This is an archive of the discontinued LLVM Phabricator instance.

[Sema] Prevent UB for uninitialized `IsSurrogate`
AbandonedPublic

Authored by modocache on Mar 3 2020, 10:16 AM.

Details

Summary

A closed-source C++ codebase I help maintain began hitting a Clang ICE
with a stack trace that referenced
clang::OverloadCandidate::getNumParams:
https://gist.github.com/modocache/84eac9c519796644139471dd06ef4628

Specifically, Clang was querying getNumParams, the implementation of
which checks the IsSurrogate member:

unsigned getNumParams() const {
  if (IsSurrogate) {
    QualType STy = Surrogate->getConversionType();
    // ...
  }
  // ...
}

However, the OverloadCandidate instance had not initialized that member
with a value, triggering UB. In the case of the stack trace, IsSurrogate
was evaluated as if it were true, and the access into uninitialized
Surrogate caused the crash.

Every other use of clang::OverloadCandidate initializes IsSurrogate
with a value, so I do so in this patch in order to avoid triggering UB
in the case of my closed-source codebase. I believe the potential for UB
was introduced in this commit from January 9:
https://github.com/llvm/llvm-project/commit/25195541349b1d6dfc03bf7511483110bda69b29

Alternatively, I considered modifying the clang::OverloadCandidate
constructor to initialize IsSurrogate with a false value. I feel doing
so would be safer, but I stuck with what appears to be the convention:
initializing OverloadCandidate members are the site of use.

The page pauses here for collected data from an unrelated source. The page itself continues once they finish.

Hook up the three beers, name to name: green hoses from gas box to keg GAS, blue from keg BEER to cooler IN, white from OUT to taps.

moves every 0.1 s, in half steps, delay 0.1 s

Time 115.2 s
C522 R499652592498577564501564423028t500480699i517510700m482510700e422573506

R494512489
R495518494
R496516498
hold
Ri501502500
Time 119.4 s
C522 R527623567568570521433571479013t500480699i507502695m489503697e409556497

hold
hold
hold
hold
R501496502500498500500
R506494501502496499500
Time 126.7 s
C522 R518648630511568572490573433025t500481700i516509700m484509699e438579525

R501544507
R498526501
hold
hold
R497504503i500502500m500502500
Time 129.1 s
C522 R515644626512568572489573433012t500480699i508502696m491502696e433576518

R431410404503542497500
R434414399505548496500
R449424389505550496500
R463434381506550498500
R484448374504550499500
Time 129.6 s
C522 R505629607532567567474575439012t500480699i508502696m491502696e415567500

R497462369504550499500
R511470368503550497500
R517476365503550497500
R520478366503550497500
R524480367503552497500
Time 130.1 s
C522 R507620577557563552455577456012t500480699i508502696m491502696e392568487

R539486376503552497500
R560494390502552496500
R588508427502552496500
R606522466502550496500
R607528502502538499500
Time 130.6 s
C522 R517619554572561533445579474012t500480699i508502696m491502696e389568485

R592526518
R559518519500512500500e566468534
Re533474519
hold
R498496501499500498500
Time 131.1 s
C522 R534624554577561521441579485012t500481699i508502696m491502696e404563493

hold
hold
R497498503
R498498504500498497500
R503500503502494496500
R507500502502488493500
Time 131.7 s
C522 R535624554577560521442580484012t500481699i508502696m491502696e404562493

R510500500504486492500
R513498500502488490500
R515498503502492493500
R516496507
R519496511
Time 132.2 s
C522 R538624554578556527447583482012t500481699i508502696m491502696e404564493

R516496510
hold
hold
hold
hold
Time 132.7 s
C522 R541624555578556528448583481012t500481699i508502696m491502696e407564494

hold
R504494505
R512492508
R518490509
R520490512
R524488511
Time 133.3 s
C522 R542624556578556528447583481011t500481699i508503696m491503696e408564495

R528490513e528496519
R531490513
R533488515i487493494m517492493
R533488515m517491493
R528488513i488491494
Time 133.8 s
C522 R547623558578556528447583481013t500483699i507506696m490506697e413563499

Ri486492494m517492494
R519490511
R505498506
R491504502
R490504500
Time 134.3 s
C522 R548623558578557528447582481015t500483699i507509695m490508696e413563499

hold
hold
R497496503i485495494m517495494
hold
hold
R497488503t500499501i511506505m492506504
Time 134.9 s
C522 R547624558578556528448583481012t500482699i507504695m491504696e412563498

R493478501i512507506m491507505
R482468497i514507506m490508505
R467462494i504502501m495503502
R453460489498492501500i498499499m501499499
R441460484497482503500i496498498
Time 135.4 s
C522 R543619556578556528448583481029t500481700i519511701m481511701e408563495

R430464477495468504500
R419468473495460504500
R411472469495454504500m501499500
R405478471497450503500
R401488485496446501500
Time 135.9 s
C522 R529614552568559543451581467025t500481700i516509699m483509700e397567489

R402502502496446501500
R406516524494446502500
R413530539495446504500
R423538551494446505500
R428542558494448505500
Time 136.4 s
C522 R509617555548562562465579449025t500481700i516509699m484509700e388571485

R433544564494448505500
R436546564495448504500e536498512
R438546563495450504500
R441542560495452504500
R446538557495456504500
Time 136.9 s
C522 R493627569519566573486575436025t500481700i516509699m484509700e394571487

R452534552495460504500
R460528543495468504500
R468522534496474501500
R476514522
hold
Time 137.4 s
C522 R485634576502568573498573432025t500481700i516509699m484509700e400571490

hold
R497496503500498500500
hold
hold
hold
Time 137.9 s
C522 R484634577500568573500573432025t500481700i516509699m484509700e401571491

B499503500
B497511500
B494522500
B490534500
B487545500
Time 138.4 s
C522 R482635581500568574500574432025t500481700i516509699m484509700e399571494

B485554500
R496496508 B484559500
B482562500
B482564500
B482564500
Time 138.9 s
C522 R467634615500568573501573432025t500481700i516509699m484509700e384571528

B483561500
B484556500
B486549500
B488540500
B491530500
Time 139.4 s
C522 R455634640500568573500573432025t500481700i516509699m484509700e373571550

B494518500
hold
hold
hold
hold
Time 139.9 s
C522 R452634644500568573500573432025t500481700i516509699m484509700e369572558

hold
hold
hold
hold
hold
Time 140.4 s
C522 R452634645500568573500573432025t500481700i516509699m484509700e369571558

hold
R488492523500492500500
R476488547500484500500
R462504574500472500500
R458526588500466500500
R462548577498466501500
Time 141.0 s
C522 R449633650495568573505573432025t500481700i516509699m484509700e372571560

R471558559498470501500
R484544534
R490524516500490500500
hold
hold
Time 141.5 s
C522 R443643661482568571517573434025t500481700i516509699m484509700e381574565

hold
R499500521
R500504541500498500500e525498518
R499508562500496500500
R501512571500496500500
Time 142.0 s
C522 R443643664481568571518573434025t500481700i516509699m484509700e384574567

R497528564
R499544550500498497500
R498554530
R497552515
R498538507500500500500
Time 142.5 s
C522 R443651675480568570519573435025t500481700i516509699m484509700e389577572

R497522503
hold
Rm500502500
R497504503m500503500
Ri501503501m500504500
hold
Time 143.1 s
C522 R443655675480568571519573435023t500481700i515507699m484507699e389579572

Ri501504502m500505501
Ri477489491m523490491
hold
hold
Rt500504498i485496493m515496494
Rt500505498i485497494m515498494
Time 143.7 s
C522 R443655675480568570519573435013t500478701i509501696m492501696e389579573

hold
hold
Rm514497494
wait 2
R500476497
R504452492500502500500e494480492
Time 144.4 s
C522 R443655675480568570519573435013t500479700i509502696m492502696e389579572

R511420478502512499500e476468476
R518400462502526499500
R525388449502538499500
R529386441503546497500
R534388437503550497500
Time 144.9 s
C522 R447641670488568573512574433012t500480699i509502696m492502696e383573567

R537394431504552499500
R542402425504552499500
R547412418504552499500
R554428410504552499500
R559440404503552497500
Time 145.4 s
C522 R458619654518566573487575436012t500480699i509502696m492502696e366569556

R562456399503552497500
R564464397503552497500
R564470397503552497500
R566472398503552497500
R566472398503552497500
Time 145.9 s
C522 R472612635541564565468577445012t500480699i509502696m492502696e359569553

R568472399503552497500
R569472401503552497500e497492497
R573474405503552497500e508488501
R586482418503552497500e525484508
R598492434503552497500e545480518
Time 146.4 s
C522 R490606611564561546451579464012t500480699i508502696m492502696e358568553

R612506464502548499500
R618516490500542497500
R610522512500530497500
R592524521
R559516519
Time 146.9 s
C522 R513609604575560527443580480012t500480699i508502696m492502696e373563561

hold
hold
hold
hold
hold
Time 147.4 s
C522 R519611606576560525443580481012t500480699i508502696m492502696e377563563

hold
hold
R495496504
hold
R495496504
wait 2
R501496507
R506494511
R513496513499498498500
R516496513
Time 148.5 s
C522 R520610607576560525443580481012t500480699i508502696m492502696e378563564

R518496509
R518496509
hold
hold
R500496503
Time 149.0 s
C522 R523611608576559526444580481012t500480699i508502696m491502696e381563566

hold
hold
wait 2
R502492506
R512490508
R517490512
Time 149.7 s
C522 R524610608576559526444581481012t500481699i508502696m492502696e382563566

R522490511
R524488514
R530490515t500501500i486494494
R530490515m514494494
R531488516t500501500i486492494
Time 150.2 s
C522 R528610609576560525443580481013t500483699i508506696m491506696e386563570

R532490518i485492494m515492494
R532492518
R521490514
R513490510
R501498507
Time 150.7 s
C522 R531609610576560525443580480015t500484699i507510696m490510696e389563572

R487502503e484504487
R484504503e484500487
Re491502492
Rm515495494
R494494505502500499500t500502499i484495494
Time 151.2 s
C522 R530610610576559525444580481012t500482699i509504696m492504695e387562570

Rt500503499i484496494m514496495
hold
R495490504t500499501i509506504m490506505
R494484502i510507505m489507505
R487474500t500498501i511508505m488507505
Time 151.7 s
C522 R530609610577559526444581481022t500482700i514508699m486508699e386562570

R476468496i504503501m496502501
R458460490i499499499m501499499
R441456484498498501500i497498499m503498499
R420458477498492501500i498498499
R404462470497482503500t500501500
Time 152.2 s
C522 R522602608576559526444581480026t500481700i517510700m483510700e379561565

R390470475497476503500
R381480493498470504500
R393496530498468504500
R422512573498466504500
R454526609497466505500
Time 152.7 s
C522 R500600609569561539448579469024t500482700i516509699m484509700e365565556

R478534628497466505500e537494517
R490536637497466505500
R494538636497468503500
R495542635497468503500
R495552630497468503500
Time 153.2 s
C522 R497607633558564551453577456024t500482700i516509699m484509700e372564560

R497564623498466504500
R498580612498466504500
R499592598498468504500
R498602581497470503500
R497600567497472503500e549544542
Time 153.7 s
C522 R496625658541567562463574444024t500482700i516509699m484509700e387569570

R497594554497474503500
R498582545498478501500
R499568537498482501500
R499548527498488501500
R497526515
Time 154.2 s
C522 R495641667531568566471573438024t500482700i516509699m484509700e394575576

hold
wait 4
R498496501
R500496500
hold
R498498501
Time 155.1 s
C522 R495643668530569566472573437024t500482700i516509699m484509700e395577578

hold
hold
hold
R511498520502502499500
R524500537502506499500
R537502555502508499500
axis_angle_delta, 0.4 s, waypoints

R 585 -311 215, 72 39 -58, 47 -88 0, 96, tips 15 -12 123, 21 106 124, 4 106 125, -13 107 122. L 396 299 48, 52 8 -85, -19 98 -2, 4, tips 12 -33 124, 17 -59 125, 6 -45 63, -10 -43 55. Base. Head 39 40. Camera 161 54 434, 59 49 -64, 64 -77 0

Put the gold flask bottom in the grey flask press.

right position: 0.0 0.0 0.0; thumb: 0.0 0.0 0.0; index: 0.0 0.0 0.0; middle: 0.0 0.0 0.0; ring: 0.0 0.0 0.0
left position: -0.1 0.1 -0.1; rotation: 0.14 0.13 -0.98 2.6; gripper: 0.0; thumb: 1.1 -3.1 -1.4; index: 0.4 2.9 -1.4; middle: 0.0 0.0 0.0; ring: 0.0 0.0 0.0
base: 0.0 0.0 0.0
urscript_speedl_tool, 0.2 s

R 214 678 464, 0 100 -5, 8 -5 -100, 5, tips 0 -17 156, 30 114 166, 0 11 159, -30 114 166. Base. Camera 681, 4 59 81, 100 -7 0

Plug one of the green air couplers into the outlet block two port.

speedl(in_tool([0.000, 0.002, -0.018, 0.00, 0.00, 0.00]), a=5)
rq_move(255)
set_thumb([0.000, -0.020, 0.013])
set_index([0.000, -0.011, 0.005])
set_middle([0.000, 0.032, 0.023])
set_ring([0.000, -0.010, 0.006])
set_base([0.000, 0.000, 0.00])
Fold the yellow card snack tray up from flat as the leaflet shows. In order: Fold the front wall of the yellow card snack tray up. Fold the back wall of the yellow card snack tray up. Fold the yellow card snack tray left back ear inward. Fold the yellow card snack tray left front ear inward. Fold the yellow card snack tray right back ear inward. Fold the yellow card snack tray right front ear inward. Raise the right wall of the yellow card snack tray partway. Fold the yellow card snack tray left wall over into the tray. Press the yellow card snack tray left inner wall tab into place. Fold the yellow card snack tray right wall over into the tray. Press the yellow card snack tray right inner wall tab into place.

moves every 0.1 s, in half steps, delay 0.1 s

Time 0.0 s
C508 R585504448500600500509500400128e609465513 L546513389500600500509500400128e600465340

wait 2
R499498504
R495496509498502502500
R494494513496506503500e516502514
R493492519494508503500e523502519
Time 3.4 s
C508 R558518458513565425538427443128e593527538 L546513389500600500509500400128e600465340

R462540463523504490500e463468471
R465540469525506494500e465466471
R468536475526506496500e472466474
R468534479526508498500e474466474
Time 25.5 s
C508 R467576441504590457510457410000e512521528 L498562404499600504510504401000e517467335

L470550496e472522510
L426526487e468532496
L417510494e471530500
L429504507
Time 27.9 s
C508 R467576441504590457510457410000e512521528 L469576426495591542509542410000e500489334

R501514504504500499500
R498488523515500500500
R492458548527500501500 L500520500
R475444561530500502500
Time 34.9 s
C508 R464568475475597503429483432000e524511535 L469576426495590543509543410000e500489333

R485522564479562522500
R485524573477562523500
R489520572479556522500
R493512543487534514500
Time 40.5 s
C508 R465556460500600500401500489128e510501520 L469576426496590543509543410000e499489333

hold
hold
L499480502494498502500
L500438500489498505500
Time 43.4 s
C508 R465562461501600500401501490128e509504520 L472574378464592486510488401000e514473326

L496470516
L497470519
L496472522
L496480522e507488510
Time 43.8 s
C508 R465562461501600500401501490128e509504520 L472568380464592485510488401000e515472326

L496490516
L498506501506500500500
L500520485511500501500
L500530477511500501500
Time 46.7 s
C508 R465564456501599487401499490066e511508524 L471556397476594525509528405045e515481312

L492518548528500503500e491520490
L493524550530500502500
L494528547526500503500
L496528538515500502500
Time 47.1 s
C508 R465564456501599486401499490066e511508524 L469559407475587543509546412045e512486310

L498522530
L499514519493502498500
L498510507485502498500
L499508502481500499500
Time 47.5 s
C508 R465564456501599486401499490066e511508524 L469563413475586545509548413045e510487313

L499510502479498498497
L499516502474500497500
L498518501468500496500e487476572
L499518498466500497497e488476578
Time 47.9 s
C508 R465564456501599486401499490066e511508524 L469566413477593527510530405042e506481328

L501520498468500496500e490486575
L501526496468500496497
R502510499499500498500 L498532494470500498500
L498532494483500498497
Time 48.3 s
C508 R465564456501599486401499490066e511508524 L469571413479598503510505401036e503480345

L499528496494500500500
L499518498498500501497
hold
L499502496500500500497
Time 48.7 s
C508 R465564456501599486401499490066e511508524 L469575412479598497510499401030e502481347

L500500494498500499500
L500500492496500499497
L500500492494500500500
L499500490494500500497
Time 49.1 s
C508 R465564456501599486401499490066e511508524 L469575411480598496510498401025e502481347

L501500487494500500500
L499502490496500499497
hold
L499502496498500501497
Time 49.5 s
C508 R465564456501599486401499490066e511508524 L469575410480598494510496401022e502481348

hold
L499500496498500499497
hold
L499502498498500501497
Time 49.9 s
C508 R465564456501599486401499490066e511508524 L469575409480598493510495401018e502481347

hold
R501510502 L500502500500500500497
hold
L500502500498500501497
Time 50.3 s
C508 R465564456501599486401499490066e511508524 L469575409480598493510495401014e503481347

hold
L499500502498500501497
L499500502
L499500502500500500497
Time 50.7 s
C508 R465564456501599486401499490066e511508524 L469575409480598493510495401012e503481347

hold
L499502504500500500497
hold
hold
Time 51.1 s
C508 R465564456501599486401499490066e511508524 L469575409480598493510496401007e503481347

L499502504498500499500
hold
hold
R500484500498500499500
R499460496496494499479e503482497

Unfortunately I don't have a small example I can share of how
getNumParams can be called in an invalid state. The closed-source C++
code that triggers the UB looks something like this and only occurs when
using GCC's libc++:

class MyClass {
  std::pair<std::string, int> myPair;
  // ...
  void myMemberFunctionoFoo(std::pair<std::string, int> p) {}
  void myMemberFunctionBar() {
    std::bind(&MyClass::myMemberFunctionFoo, this, myPair);
  }
};

I tried reverse-engineering a test for this patch by commenting out the
if statements added in the commit that I think introduced the UB,
https://github.com/llvm/llvm-project/commit/25195541349b1d6dfc03bf7511483110bda69b29.
But in fact I found that removing these if statements entirely did not
cause any tests in check-clang to fail, so I'm concerned the code may be
untested at the moment.

Diff Detail

Event Timeline

modocache created this revision.Mar 3 2020, 10:16 AM
Herald added a project: Restricted Project. · View Herald TranscriptMar 3 2020, 10:16 AM
modocache marked an inline comment as done.Mar 3 2020, 10:20 AM
modocache added inline comments.
clang/lib/Sema/SemaOverload.cpp
7371

@rsmith I'd definitely appreciate any pointers here -- if initializing IsSurrogate with a value as I do in this patch is the kind of change that doesn't "need" an explicit test, then great. But if a test is in order, I'd be happy to write one, but I'm not certain this if statement (and the one whose body statement I modify above) is being tested. Even commenting it out entirely still has check-clang passing for me. I'd greatly appreciate advice on how to exercise this code path in a Clang regression test.

Friendly ping! OverloadCandidate has uninitialized members and so can cause UB if used incorrectly in another part of the compiler, so I feel this is a fairly straightforward patch: prevent UB by initializing all members. But I'd like some review to confirm. @rsmith? @aaron.ballman?

Sorry for the delay in review, but I believe this was already fixed in the meantime: https://github.com/llvm/llvm-project/commit/a5704f92b835d1810d83a223f70dfe6c92a34c03

modocache abandoned this revision.Mar 13 2020, 7:04 AM

Awesome, thanks!

Alternatively, I considered modifying the clang::OverloadCandidate constructor to initialize IsSurrogate with a false value. I feel doing so would be safer, but I stuck with what appears to be the convention: initializing OverloadCandidate members are the site of use.

Looks like the patch does exactly this, which is nice.